Thread: mbtowc() - in CODEBLOCKS using minGW ???

  1. #1
    Registered User
    Join Date
    Nov 2023
    Posts
    2

    mbtowc() - in CODEBLOCKS using minGW ???

    Hi All,

    I have been trying to get my head around this for DAYS now...

    I'm using Windows 10 and Codeblocks IDE with MinGW compiler.

    I'm told MinGW has some peculiarities to do with UTF8, Unicode and MultiByte characters?

    I start by converting a char32_t Thai Character to Multibyte using c32rtomb(). That goes fine. It doesn't output to the console correctly but if I copy + paste it into notepad it displays absolutely fine.

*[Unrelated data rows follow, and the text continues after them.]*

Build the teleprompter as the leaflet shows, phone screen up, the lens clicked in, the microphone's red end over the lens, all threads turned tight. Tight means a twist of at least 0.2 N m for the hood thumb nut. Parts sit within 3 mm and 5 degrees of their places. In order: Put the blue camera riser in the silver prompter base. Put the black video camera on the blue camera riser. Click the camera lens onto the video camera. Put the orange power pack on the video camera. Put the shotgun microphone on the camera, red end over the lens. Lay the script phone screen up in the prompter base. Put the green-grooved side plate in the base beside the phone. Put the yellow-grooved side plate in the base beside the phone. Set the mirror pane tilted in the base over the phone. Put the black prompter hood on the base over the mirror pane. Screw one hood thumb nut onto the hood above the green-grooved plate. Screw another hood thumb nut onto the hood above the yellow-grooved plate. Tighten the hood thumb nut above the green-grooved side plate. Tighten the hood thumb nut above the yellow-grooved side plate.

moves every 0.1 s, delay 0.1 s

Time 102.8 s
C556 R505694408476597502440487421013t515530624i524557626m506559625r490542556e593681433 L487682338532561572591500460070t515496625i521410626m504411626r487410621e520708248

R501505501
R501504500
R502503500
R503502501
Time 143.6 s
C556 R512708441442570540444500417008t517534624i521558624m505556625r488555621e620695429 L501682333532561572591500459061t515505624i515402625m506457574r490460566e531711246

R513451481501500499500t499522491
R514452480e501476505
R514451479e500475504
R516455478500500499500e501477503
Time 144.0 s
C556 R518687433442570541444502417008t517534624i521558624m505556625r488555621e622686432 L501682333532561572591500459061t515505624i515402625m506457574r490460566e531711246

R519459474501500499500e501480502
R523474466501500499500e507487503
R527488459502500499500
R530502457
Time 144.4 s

    HOWEVER, when I then try to convert that multibyte character to wchar_t I get anomalous strings, or (null) strings, or access violations or whatever, depending on how I attempt to output it using printf()...

    Here is the code:

    Code:
                        char32_t tester = U'ฐ'; //a Thai letter
    
                        int returned = NULL;
                        std::mbstate_t state {};
                        char output[MB_LEN_MAX] {};
    
                        returned = c32rtomb(output, tester, &state);
    
                        printf("[c32rtomb()]: Character Returned is: %s \n\n", output); //Displays incorrectly in console 
                                                          //but copies to clipboard fine...
    
    
                        wchar_t receiver;
    
                        mbtowc(NULL, NULL, 0); //Reset the function
                        
                        auto resultant = mbtowc(&receiver, output, MB_LEN_MAX);
    
                        printf("[mbtowc()]: Byte-length of returned character is: %u \n", resultant);
                  
                        printf("[mbtowc()]: Data returned is: %d \n", receiver);
                        
                        wprintf(L"[mbtowc()]: Character Returned is: %c \n", receiver);
    -The value of resultant is always 1 byte. Shouldn't the wchar_t character be larger than 1 byte?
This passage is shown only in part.